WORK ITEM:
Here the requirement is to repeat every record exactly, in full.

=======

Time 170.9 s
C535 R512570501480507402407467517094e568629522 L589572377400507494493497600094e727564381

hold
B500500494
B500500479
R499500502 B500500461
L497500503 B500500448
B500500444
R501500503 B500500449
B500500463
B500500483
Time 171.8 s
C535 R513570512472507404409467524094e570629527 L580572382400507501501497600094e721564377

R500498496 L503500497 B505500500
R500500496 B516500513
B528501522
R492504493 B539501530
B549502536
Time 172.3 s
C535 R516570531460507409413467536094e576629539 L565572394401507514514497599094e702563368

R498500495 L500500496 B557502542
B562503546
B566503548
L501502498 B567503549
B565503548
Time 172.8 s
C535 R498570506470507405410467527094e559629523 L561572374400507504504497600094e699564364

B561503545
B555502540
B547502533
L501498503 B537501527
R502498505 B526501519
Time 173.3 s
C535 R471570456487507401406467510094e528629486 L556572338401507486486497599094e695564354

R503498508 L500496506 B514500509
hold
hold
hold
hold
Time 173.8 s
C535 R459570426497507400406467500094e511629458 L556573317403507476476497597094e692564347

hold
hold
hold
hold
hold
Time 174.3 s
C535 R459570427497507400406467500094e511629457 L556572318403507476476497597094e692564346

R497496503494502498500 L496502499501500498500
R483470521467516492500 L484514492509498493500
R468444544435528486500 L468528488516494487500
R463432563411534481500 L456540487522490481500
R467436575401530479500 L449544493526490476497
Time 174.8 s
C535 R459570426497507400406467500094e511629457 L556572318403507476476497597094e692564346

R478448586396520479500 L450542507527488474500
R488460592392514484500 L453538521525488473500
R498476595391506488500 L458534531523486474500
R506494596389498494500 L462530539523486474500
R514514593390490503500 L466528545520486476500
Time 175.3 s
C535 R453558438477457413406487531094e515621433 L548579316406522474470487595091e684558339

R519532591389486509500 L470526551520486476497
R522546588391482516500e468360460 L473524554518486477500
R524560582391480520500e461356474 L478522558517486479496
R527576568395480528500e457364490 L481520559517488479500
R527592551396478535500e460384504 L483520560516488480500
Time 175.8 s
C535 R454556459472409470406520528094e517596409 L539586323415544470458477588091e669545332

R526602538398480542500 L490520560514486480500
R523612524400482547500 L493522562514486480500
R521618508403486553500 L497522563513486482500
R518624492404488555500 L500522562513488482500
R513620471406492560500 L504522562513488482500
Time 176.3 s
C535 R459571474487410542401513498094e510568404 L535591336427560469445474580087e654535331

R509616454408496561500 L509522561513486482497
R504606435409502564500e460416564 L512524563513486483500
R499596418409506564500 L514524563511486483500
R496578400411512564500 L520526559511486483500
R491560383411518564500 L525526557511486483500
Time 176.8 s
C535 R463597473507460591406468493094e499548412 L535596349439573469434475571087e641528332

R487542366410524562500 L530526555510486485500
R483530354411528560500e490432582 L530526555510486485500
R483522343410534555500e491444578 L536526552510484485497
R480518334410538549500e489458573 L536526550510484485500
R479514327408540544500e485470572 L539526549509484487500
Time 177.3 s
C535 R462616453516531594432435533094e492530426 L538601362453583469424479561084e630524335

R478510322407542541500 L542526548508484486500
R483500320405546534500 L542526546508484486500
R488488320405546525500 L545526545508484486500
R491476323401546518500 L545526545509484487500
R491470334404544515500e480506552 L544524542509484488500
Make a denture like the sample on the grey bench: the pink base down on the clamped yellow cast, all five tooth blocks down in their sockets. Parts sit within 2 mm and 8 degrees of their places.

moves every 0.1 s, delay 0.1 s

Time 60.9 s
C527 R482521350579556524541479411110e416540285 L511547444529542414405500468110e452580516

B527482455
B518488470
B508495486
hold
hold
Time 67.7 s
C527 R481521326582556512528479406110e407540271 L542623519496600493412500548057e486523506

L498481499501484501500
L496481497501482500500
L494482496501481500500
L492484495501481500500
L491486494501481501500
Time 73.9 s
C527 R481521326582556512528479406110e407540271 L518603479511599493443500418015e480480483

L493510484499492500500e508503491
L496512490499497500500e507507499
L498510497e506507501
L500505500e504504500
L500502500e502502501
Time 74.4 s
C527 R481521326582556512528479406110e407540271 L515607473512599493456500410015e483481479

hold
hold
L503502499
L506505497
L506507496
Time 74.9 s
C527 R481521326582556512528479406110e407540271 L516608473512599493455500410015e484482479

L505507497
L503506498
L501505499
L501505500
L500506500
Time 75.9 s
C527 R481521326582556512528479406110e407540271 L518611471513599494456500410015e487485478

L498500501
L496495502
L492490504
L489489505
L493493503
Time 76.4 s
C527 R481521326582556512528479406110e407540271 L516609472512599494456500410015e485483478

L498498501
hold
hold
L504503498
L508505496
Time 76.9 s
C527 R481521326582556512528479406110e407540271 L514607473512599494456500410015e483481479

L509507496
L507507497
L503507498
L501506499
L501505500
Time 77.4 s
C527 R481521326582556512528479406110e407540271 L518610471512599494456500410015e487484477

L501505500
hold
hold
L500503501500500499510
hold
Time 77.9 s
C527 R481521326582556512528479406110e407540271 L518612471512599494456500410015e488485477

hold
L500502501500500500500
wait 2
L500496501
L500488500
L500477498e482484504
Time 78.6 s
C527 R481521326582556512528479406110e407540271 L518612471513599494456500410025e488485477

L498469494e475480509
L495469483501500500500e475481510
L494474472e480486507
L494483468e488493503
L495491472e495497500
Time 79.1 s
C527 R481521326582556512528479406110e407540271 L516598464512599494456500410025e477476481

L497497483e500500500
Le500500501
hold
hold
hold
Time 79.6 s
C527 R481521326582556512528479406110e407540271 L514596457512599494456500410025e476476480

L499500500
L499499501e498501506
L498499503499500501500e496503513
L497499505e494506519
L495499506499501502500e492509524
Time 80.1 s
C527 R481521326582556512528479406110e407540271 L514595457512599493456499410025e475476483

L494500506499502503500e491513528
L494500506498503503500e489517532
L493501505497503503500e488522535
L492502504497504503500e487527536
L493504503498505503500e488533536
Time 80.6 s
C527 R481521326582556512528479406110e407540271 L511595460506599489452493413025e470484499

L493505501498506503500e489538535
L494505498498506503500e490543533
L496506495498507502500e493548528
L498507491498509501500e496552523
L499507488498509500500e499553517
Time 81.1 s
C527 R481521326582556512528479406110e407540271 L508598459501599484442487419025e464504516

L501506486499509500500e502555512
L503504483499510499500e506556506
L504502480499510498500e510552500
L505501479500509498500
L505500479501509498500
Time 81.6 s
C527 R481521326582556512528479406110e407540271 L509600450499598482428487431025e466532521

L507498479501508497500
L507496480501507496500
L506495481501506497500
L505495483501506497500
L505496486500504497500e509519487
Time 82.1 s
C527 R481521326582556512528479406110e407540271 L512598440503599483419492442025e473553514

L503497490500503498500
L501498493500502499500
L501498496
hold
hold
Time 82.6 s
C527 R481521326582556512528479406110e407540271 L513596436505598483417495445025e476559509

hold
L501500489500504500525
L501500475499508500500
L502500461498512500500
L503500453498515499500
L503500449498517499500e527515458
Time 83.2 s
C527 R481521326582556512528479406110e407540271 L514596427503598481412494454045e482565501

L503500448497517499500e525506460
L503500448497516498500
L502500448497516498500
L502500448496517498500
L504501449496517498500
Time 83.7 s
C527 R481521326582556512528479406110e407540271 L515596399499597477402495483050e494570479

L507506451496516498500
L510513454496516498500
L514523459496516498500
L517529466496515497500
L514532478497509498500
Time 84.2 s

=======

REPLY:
Time 170.9 s
C535 R512570501480507402407467517094e568629522 L589572377400507494493497600094e727564381

hold
B500500494
B500500479
R499500502 B500500461
L497500503 B500500448
B500500444
R501500503 B500500449
B500500463
B500500483
Time 171.8 s
C535 R513570512472507404409467524094e570629527 L580572382400507501501497600094e721564377

R500498496 L503500497 B505500500
R500500496 B516500513
B528501522
R492504493 B539501530
B549502536
Time 172.3 s
C535 R516570531460507409413467536094e576629539 L565572394401507514514497599094e702563368

R498500495 L500500496 B557502542
B562503546
B566503548
L501502498 B567503549
B565503548
Time 172.8 s
C535 R498570506470507405410467527094e559629523 L561572374400507504504497600094e699564364

B561503545
B555502540
B547502533
L501498503 B537501527
R502498505 B526501519
Time 173.3 s
C535 R471570456487507401406467510094e528629486 L556572338401507486486497599094e695564354

R503498508 L500496506 B514500509
hold
hold
hold
hold
Time 173.8 s
C535 R459570426497507400406467500094e511629458 L556573317403507476476497597094e692564347

hold
hold
hold
hold
hold
Time 174.3 s
C535 R459570427497507400406467500094e511629457 L556572318403507476476497597094e692564346

R497496503494502498500 L496502499501500498500
R483470521467516492500 L484514492509498493500
R468444544435528486500 L468528488516494487500
R463432563411534481500 L456540487522490481500
R467436575401530479500 L449544493526490476497
Time 174.8 s
C535 R459570426497507400406467500094e511629457 L556572318403507476476497597094e692564346

R478448586396520479500 L450542507527488474500
R488460592392514484500 L453538521525488473500
R498476595391506488500 L458534531523486474500
R506494596389498494500 L462530539523486474500
R514514593390490503500 L466528545520486476500
Time 175.3 s
C535 R453558438477457413406487531094e515621433 L548579316406522474470487595091e684558339

R519532591389486509500 L470526551520486476497
R522546588391482516500e468360460 L473524554518486477500
R524560582391480520500e461356474 L478522558517486479496
R527576568395480528500e457364490 L481520559517488479500
R527592551396478535500e460384504 L483520560516488480500
Time 175.8 s
C535 R454556459472409470406520528094e517596409 L539586323415544470458477588091e669545332

R526602538398480542500 L490520560514486480500
R523612524400482547500 L493522562514486480500
R521618508403486553500 L497522563513486482500
R518624492404488555500 L500522562513488482500
R513620471406492560500 L504522562513488482500
Time 176.3 s
C535 R459571474487410542401513498094e510568404 L535591336427560469445474580087e654535331

R509616454408496561500 L509522561513486482497
R504606435409502564500e460416564 L512524563513486483500
R499596418409506564500 L514524563511486483500
R496578400411512564500 L520526559511486483500
R491560383411518564500 L525526557511486483500
Time 176.8 s
C535 R463597473507460591406468493094e499548412 L535596349439573469434475571087e641528332

R487542366410524562500 L530526555510486485500
R483530354411528560500e490432582 L530526555510486485500
R483522343410534555500e491444578 L536526552510484485497
R480518334410538549500e489458573 L536526550510484485500
R479514327408540544500e485470572 L539526549509484487500
Time 177.3 s
C535 R462616453516531594432435533094e492530426 L538601362453583469424479561084e630524335

R478510322407542541500 L542526548508484486500
R483500320405546534500 L542526546508484486500
R488488320405546525500 L545526545508484486500
R491476323401546518500 L545526545509484487500
R491470334404544515500e480506552 L544524542509484488500
Make a denture like the sample on the grey bench: the pink base down on the clamped yellow cast, all five tooth blocks down in their sockets. Parts sit within 2 mm and 8 degrees of their places.

moves every 0.1 s, delay 0.1 s

Time 60.9 s
C527 R482521350579556524541479411110e416540285 L511547444529542414405500468110e452580516

B527482455
B518488470
B508495486
hold
hold
Time 67.7 s
C527 R481521326582556512528479406110e407540271 L542623519496600493412500548057e486523506

L498481499501484501500
L496481497501482500500
L494482496501481500500
L492484495501481500500
L491486494501481501500
Time 73.9 s
C527 R481521326582556512528479406110e407540271 L518603479511599493443500418015e480480483

L493510484499492500500e508503491
L496512490499497500500e507507499
L498510497e506507501
L500505500e504504500
L500502500e502502501
Time 74.4 s
C527 R481521326582556512528479406110e407540271 L515607473512599493456500410015e483481479

hold
hold
L503502499
L506505497
L506507496
Time 74.9 s
C527 R481521326582556512528479406110e407540271 L516608473512599493455500410015e484482479

L505507497
L503506498
L501505499
L501505500
L500506500
Time 75.9 s
C527 R481521326582556512528479406110e407540271 L518611471513599494456500410015e487485478

L498500501
L496495502
L492490504
L489489505
L493493503
Time 76.4 s
C527 R481521326582556512528479406110e407540271 L516609472512599494456500410015e485483478

L498498501
hold
hold
L504503498
L508505496
Time 76.9 s
C527 R481521326582556512528479406110e407540271 L514607473512599494456500410015e483481479

L509507496
L507507497
L503507498
L501506499
L501505500
Time 77.4 s
C527 R481521326582556512528479406110e407540271 L518610471512599494456500410015e487484477

L501505500
hold
hold
L500503501500500499510
hold
Time 77.9 s
C527 R481521326582556512528479406110e407540271 L518612471512599494456500410015e488485477

hold
L500502501500500500500
wait 2
L500496501
L500488500
L500477498e482484504
Time 78.6 s
C527 R481521326582556512528479406110e407540271 L518612471513599494456500410025e488485477

L498469494e475480509
L495469483501500500500e475481510
L494474472e480486507
L494483468e488493503
L495491472e495497500
Time 79.1 s
C527 R481521326582556512528479406110e407540271 L516598464512599494456500410025e477476481

L497497483e500500500
Le500500501
hold
hold
hold
Time 79.6 s
C527 R481521326582556512528479406110e407540271 L514596457512599494456500410025e476476480

L499500500
L499499501e498501506
L498499503499500501500e496503513
L497499505e494506519
L495499506499501502500e492509524
Time 80.1 s
C527 R481521326582556512528479406110e407540271 L514595457512599493456499410025e475476483

L494500506499502503500e491513528
L494500506498503503500e489517532
L493501505497503503500e488522535
L492502504497504503500e487527536
L493504503498505503500e488533536
Time 80.6 s
C527 R481521326582556512528479406110e407540271 L511595460506599489452493413025e470484499

L493505501498506503500e489538535
L494505498498506503500e490543533
L496506495498507502500e493548528
L498507491498509501500e496552523
L499507488498509500500e499553517
Time 81.1 s
C527 R481521326582556512528479406110e407540271 L508598459501599484442487419025e464504516

L501506486499509500500e502555512
L503504483499510499500e506556506
L504502480499510498500e510552500
L505501479500509498500
L505500479501509498500
Time 81.6 s
C527 R481521326582556512528479406110e407540271 L509600450499598482428487431025e466532521

L507498479501508497500
L507496480501507496500
L506495481501506497500
L505495483501506497500
L505496486500504497500e509519487
Time 82.1 s
C527 R481521326582556512528479406110e407540271 L512598440503599483419492442025e473553514

L503497490500503498500
L501498493500502499500
L501498496
hold
hold
Time 82.6 s
C527 R481521326582556512528479406110e407540271 L513596436505598483417495445025e476559509

hold
L501500489500504500525
L501500475499508500500
L502500461498512500500
L503500453498515499500
L503500449498517499500e527515458
Time 83.2 s
C527 R481521326582556512528479406110e407540271 L514596427503598481412494454045e482565501

L503500448497517499500e525506460
L503500448497516498500
L502500448497516498500
L502500448496517498500
L504501449496517498500
Time 83.7 s
C527 R481521326582556512528479406110e407540271 L515596399499597477402495483050e494570479

L507506451496516498500
L510513454496516498500
L514523459496516498500
L517529466496515497500
L514532478497509498500
Time 84.2 s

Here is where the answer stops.